Carlos Manuel de Céspedes was born in Bayamo, Cuba on 18 April 1819. He studied at the University of Barcelona and became a revolutionary in Madrid. He was banished to France, and imprisoned when he returned to Spain. He returned to Cuba and led the independence movement. In 1868 he met with rebels on the San Miguel de Rompe farm, and he said,
The power of Spain is decrepit and worm eaten.
If it still appears strong and great,
it is because for over three centuries
we have regarded it from our knees.
Let us rise!3
In October the Cubans learned that General Francisco Serrano had led a revolution in Spain and become regent with General Juan Prim as Minister of War, and there was a revolution in Puerto Rico on September 23. Captain-General Francisco Lersundi was maintaining strong control in Cuba and had reduced La Aurora to a literary weekly.

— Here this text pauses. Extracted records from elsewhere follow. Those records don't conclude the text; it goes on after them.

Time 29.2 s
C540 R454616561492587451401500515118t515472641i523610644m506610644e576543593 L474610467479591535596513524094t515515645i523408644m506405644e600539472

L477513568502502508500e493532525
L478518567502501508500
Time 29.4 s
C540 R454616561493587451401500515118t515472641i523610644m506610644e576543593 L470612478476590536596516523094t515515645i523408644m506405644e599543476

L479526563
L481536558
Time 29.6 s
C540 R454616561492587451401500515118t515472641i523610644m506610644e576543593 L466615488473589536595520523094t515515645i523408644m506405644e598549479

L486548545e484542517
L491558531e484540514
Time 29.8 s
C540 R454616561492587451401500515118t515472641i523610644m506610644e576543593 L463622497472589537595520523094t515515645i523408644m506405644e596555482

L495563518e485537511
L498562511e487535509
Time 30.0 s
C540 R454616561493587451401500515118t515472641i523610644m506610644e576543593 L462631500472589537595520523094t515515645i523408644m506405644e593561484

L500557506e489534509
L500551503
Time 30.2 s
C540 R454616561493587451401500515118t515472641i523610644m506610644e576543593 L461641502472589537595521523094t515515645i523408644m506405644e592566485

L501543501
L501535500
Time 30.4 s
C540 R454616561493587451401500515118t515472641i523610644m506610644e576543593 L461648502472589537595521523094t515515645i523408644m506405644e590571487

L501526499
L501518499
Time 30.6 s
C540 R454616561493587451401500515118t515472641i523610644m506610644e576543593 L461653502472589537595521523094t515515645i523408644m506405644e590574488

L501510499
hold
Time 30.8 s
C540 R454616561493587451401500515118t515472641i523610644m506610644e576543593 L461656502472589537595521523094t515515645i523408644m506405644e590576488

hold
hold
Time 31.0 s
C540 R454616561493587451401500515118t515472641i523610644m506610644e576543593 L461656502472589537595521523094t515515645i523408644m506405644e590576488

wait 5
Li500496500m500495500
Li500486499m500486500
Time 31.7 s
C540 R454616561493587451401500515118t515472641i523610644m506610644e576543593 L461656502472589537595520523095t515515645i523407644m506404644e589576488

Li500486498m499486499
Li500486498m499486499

In early October 1868 farmers in eastern Cuba rose against Spain, and more rebels were refusing to pay taxes. Carlos Manuel de Céspedes became the commander in Bayamo, and on October 10 he freed the thirty slaves on his plantation and enrolled them in his army of 147 men. He announced that they wanted all mankind to be free and equal. By the end of a month his army of 12,000 had taken Bayamo and Holguín. On October 24 the wealthy Julian de Zulueto and forty businessmen met with Captain-General Lersundi who denounced the rebels. When he refused to let the Cubans discuss their problems, José Manuel Mestre and others supported the rebellion.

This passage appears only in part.